The levels of GGTP were not correlated with either Cu or Ag levels in donor livers, which is consistent with the good conditions of the donated organs. In recipients, the correlation between Cu alone and GGTP was not significant, despite the participation of WD patients, but such significance was detected in Donors and Recipients taken together. On the other hand, the positive correlation between the Ag burden and GGTP in recipients was significant (Table 1). Donor livers formally did not exhibit a significant relationship between Ag and GGTP, but the number of donors with measurable Ag level was too low to draw conclusions. In general, elevated GGTP is considered to be a sign of alcohol disease or biliary obstruction, but a recent review paper indicated the relationship between the elevated GGTP and cellular oxidative stress [47]. This correlation supports the notion that the Ag exposure detected in this study may pose a significant health hazard, by contributing to liver damage caused by the basic disease in recipients. In this context, the apparent weak correlation between GGTP and Cu was probably coincident, due to the correlation of both GGTP and Cu levels with Ag.

A previous in vitro study revealed that the mechanism of induction of AgNPs cytotoxicity in cultured liver cells included autophagy and lysosomal membrane permeabilization, resulting in NOD-, LRR- and pyrin domain-containing protein 3 NLRP3 inflammasome-dependent caspase-1 activation [48]. Toxic effects of silver were also attributed to oxidative stress, reactive oxygen species generation, and mitochondrial and DNA damage [1]. Animal studies revealed that AgNPs toxicity is dose- and size-dependent [31,34]. Transcriptomic analysis of rabbit tissue after AgNPs exposure indicated potential carcinogenicity of silver in terms of continuous genomic instability. A total of 244 genes were differentially expressed 28 days after a single dose of AgNPs. High correlation of these genes with inflammation, hepatotoxicity, and cancer was confirmed [2]. Histological examination of rat liver after 8 weeks of oral treatment with AgNPs in the dose of 10 mg/kg showed distortion in hepatocellular arrangement, nuclear condensation and pyknosis, and areas of vascular changes suggesting loss of liver architectural support or fibrosis [49]. These data revealed that silver exposure in the form of nanoparticles could provoke multifaceted, continued, and prolonged damage of liver tissue structure and function. Furthermore, very recent data indicate that even apparently non-toxic exposures to AgNPs may impair liver function, by specific inhibition of nuclear receptors, zinc finger effectors of hormonal activity [50]. Ag(I) ions were recently shown to easily remove Zn(II) ions from zinc fingers, providing molecular background for this process, and indicating that AgNPs may impair zinc-specific pathways as well, even without affecting the bulk cellular zinc [15].

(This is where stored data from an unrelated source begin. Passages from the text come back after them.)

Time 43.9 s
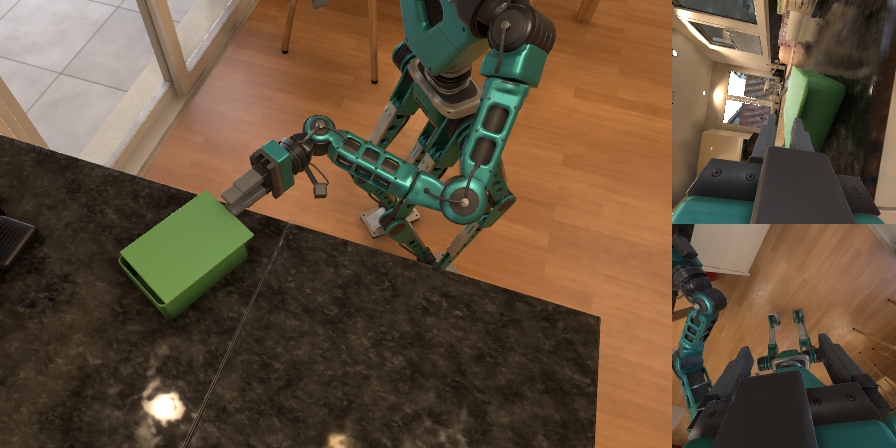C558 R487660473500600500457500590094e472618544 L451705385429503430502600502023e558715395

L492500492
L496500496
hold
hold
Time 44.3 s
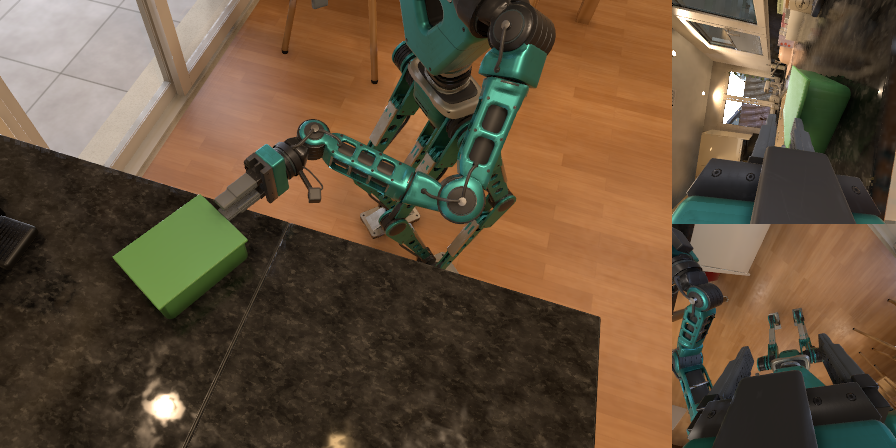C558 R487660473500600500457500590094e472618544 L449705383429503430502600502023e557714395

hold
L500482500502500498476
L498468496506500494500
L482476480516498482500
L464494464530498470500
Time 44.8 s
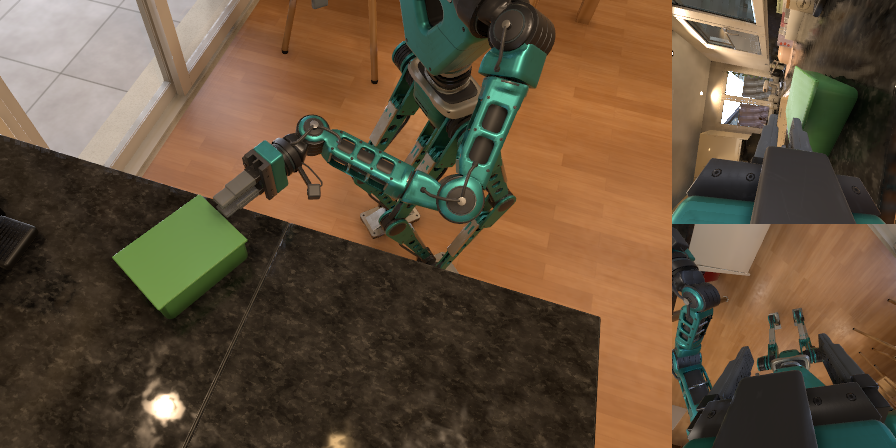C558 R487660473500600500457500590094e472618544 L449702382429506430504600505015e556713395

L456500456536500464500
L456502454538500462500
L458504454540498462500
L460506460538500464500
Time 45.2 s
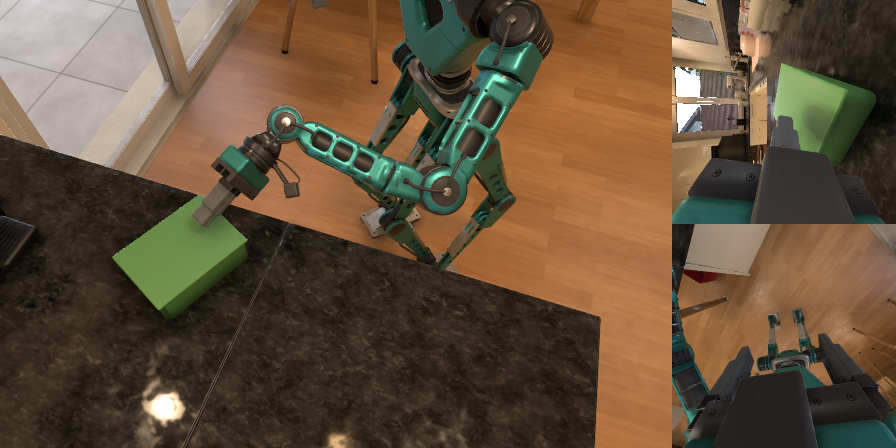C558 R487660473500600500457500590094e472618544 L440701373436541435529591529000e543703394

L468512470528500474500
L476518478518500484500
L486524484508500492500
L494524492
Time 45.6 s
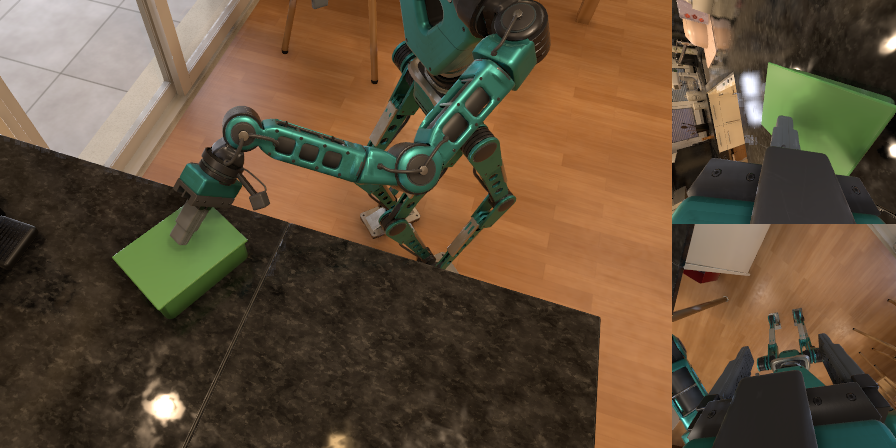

In conclusion, our results indicate that human liver accumulates silver, especially in patients with long medical treatment history and potentially increased exposure to AgNPs present in standard medical devices, such as catheters coming into direct contact with body fluids. While we could not exclude that cirrhosis itself enhances silver accumulation in liver, it could augment the disease and aggravate clinical outcomes. Correlation between silver and copper concentration in cirrhotic liver could indicate a potentially synergistic adverse effect on liver function. Taking into account the widespread and increasing use of AgNPs, their potential hepatotoxicity becomes an urgent issue in public health.